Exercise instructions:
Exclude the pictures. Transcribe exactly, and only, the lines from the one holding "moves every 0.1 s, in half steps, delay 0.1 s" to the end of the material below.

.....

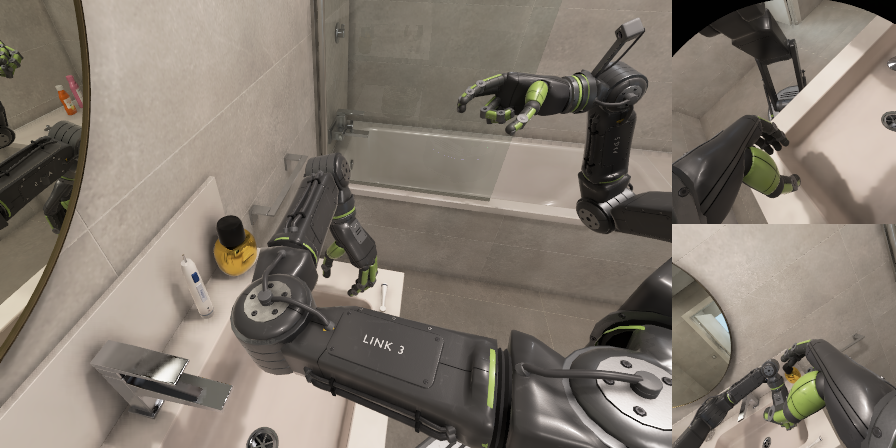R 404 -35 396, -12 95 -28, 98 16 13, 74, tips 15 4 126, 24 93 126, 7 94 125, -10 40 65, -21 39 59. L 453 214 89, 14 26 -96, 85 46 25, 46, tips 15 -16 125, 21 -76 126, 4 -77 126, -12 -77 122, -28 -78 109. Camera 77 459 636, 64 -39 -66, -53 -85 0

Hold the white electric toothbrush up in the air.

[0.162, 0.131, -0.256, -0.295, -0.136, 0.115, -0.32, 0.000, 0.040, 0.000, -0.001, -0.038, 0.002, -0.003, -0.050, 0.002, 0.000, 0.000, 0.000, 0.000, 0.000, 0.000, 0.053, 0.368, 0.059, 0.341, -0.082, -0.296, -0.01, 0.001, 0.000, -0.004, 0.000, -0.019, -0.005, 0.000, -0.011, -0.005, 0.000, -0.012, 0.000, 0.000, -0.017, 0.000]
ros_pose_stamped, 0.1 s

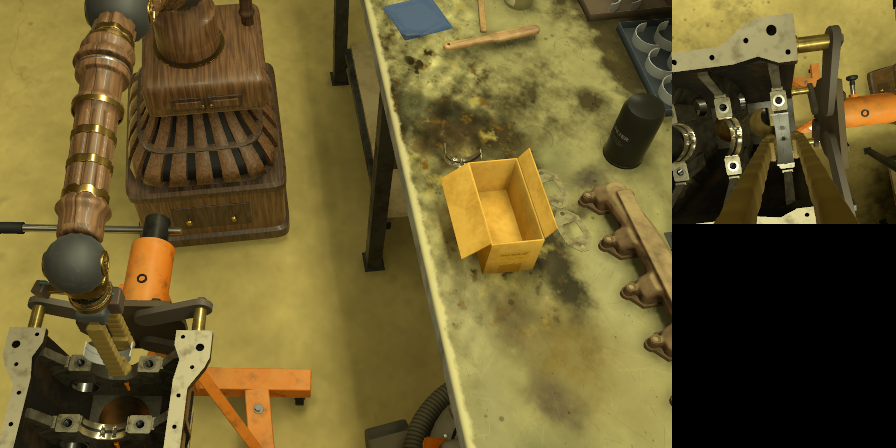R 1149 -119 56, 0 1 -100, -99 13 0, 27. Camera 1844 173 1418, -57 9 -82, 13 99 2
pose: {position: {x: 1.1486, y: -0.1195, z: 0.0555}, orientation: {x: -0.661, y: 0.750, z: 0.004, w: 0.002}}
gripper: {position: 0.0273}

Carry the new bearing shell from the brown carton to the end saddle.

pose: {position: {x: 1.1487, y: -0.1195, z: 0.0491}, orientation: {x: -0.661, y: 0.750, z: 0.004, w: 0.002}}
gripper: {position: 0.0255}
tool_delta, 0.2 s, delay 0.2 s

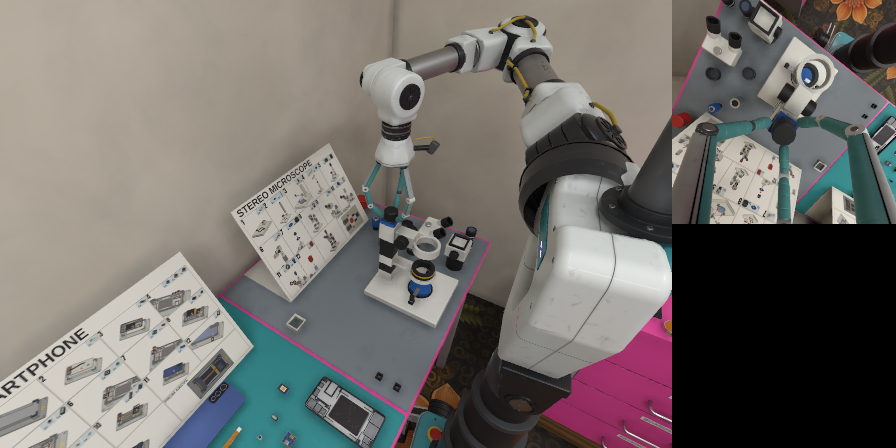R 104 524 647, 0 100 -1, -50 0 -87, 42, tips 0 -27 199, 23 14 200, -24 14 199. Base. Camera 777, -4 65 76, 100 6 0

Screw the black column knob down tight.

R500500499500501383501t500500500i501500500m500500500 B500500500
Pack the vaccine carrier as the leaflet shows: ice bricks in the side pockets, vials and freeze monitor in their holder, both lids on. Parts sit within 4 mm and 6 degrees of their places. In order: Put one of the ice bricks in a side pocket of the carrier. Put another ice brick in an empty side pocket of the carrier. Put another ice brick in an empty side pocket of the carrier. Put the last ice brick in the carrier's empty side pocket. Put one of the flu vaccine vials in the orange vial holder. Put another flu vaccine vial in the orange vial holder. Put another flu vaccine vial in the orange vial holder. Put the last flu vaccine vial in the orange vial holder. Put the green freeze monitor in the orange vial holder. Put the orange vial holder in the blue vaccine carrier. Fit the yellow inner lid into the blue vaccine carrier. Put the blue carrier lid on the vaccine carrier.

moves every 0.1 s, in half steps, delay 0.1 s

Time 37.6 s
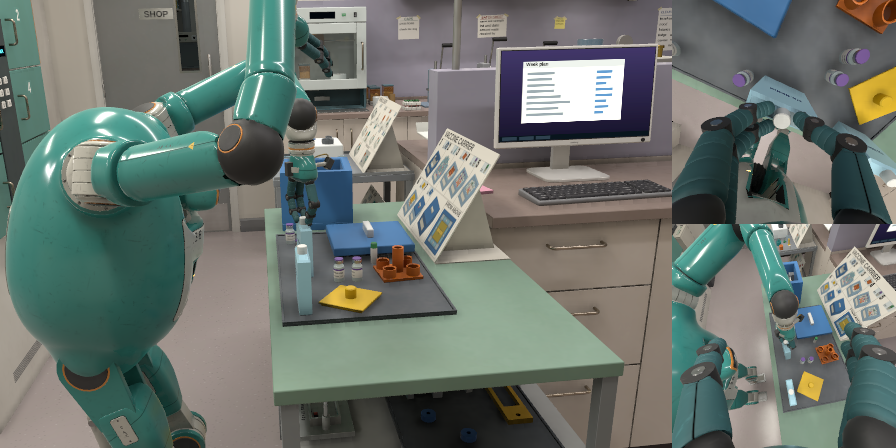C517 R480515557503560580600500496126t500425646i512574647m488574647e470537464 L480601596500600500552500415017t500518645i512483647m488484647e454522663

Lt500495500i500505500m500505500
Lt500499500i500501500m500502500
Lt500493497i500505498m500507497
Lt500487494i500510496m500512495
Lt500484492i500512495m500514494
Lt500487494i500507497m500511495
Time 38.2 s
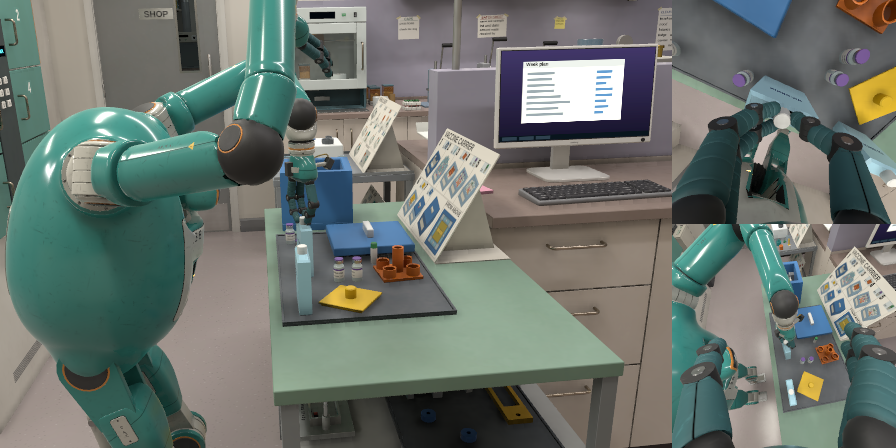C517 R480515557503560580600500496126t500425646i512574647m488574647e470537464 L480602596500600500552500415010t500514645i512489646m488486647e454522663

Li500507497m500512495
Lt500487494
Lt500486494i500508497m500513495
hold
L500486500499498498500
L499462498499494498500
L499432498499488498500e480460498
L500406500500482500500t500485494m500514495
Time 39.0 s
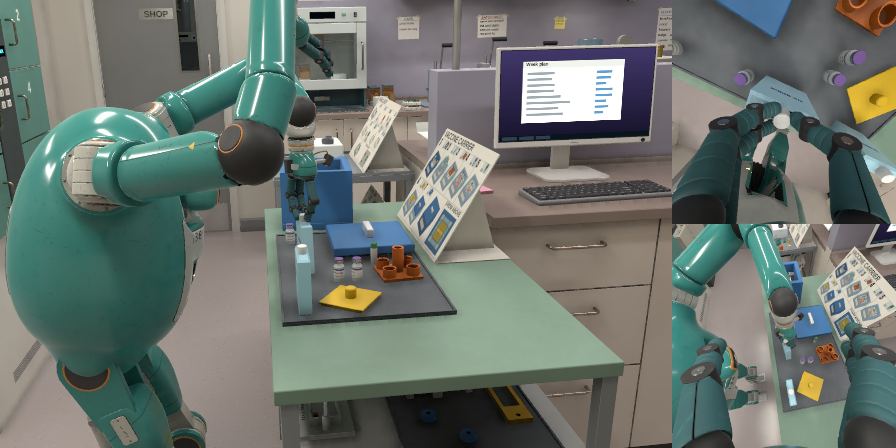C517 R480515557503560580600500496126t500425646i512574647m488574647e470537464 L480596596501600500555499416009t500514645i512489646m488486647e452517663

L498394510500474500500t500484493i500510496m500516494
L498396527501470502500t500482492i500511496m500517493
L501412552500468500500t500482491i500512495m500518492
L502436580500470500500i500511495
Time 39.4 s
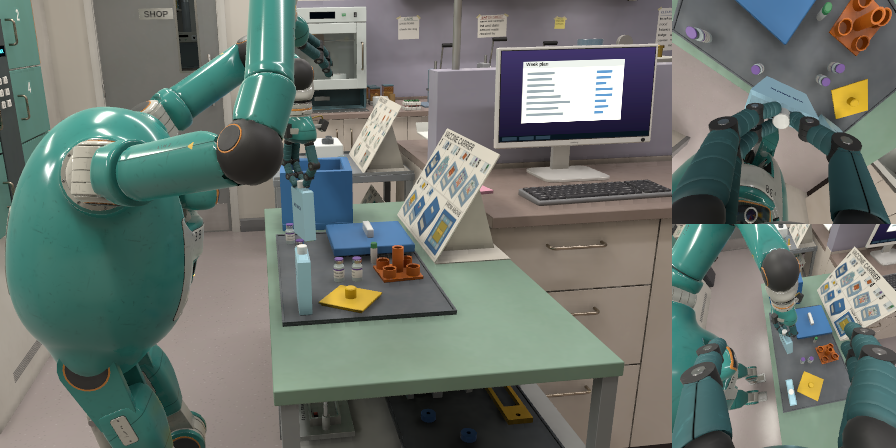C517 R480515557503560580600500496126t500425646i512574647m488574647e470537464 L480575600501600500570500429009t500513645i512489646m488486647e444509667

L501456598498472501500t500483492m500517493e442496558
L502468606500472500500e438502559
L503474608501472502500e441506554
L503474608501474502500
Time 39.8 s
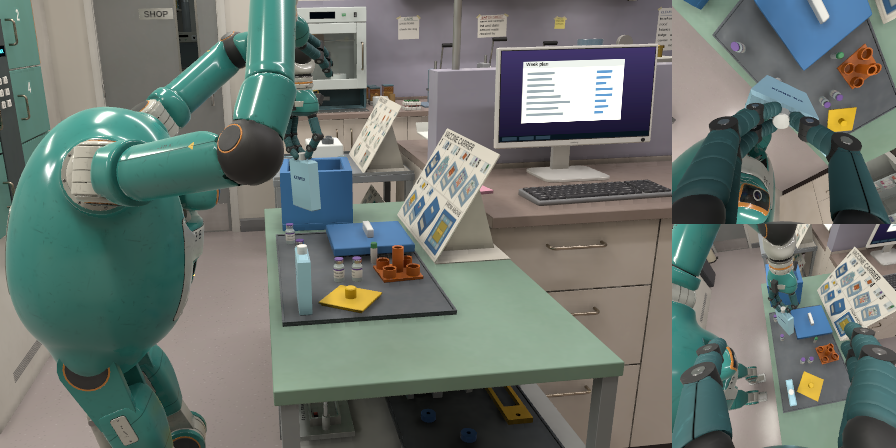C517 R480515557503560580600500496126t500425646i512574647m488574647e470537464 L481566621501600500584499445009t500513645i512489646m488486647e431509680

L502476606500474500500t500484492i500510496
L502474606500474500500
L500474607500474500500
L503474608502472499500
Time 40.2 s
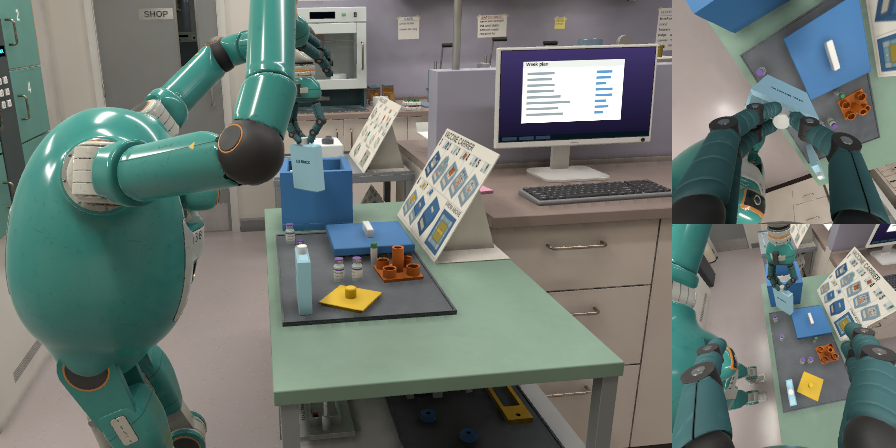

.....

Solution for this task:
moves every 0.1 s, in half steps, delay 0.1 s

Time 37.6 s
C517 R480515557503560580600500496126t500425646i512574647m488574647e470537464 L480601596500600500552500415017t500518645i512483647m488484647e454522663

Lt500495500i500505500m500505500
Lt500499500i500501500m500502500
Lt500493497i500505498m500507497
Lt500487494i500510496m500512495
Lt500484492i500512495m500514494
Lt500487494i500507497m500511495
Time 38.2 s
C517 R480515557503560580600500496126t500425646i512574647m488574647e470537464 L480602596500600500552500415010t500514645i512489646m488486647e454522663

Li500507497m500512495
Lt500487494
Lt500486494i500508497m500513495
hold
L500486500499498498500
L499462498499494498500
L499432498499488498500e480460498
L500406500500482500500t500485494m500514495
Time 39.0 s
C517 R480515557503560580600500496126t500425646i512574647m488574647e470537464 L480596596501600500555499416009t500514645i512489646m488486647e452517663

L498394510500474500500t500484493i500510496m500516494
L498396527501470502500t500482492i500511496m500517493
L501412552500468500500t500482491i500512495m500518492
L502436580500470500500i500511495
Time 39.4 s
C517 R480515557503560580600500496126t500425646i512574647m488574647e470537464 L480575600501600500570500429009t500513645i512489646m488486647e444509667

L501456598498472501500t500483492m500517493e442496558
L502468606500472500500e438502559
L503474608501472502500e441506554
L503474608501474502500
Time 39.8 s
C517 R480515557503560580600500496126t500425646i512574647m488574647e470537464 L481566621501600500584499445009t500513645i512489646m488486647e431509680

L502476606500474500500t500484492i500510496
L502474606500474500500
L500474607500474500500
L503474608502472499500
Time 40.2 s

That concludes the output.